Monday, May 16, 2005

What's that big, bright thing in the sky?

Well, exams are over. I did see two streakers before the end. (They were nothing to write home about.) We are now in intersession, and I'm taking some time off. When I go back, it will be on the day-side shift, but never fear, I am sure I will have more fun and wacky stories to relate to you. Why am I so sure? One word: co-workers.

Plus in July, I will be taking a studio art class to amuse myself. I'll be rubbing shoulders with students everyday, and bonus, they'll be art students. Hijinks will ensue. Trust me.

Thursday, May 12, 2005

So I get this phone call around 3AM the other night...

Vampire Librarian: Hello, Library X.

Caller: Hi, is it busy in the library?

VL: No, not too bad.

Caller: How about on the 1st floor?

(The 1st floor is the quiet floor and three floors below me.)

VL: I have no idea.

Caller: Well, I was thinking about streaking. Do you think it's a good time to do that?

VL: The library's pretty empty, and people are leaving steadily. The ones who are still here won't appreciate the disruption.

Caller: Gotcha. Maybe I'll come by some other night.

VL: Sounds good. If you want maximum exposure, around midnight is best.

Caller: Thanks. Bye.

VL: Thank you for calling the library.


Friday, May 06, 2005


It's that time of year again when eyes start twitching, hygiene is forgotten, streaking becomes a form of stress relief, and sleep becomes a mythical creature. Yes, exams are upon us once again. To assist you, your helpful vampire librarian has dug up these "study aids" because you know simply doing the assignment or studying for the test is crazy talk.

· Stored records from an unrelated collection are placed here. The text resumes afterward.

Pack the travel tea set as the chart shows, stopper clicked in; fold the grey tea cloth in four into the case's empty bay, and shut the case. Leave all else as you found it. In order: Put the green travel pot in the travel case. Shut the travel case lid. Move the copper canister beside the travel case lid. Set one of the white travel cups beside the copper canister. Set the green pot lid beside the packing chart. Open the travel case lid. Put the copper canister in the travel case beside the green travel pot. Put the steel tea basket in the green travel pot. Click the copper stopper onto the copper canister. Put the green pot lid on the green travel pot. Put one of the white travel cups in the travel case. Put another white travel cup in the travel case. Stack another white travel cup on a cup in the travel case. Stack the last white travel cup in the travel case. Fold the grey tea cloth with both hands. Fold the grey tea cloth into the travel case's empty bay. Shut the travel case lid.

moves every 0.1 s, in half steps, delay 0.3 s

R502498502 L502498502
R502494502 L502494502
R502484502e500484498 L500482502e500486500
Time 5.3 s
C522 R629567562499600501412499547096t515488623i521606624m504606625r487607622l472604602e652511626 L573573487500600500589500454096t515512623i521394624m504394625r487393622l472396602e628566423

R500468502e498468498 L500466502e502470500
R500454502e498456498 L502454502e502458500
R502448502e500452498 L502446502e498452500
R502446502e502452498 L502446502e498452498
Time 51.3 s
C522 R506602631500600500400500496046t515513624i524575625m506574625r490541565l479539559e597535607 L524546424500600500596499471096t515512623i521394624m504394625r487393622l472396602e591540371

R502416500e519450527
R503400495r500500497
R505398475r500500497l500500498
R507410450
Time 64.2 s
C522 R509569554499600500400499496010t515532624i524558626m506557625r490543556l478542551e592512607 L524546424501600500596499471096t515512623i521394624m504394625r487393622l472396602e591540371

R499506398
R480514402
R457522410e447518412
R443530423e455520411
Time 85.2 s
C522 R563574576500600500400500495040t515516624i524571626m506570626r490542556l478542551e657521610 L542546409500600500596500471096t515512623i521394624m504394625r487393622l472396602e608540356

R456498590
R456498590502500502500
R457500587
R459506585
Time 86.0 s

1. Professors ARE sadistic. Time to get back at them.

2. For when you're put on the spot and can't think fast enough.

3. Medication.

4. Spells, spells, spells!

5. Or you could just rely on good old luck.


Wednesday, May 04, 2005

Confession Time

You know I actually do like helping students. I know I give them a lot of grief and poke fun at them, but when they have a real problem or question, I do honestly try to help them, and when I'm able to give them the information they need, I feel good or conversely feel bad when I'm unable to assist them.

Granted at 3am, a student doesn't have many research options immediately available to him. My library only has a slim collection while all of the bigger research libraries don't open till 8am. The databases are available, but often there's only a citation for the article they need. The limitations can be frustrating.

More often than not though, I am not approached with a research question but a computer question. Printing, saving, accessing problems arise frequently, and I am the desperate student's only IT hope.

I have gotten the dubious honor of being known as something of a computer expert. I am wary of the title because I have had no formal training. My success usually can be attributed to dumb luck, pedantry, or rote action. I don't know why a .pdf won't print beyond the first page in a particular program, but if you save it and open it again, the whole document will now print. I don't know why a document you emailed to yourself appears as gibberish when you open it. I can maybe help you clean it up, but the gibberish is gibberish to me too. That is odd that the computer won't recognize your memory stick. Let me try it. Oh, the memory stick is a little too wide to plug in completely to the front USB port. We'll have to plug it into the back. There now it appears to be working. And if all else fails, why don't we restart the computer or move to another one to see if the problem will just miraculously go away.

Yes, miracles do happen, and when the student turns to me with a relieved smile to thank me, attributing the miracle to me, I get a queasy feeling in my stomach like the computer goddess will smite me for falsely taking praise that is due to her.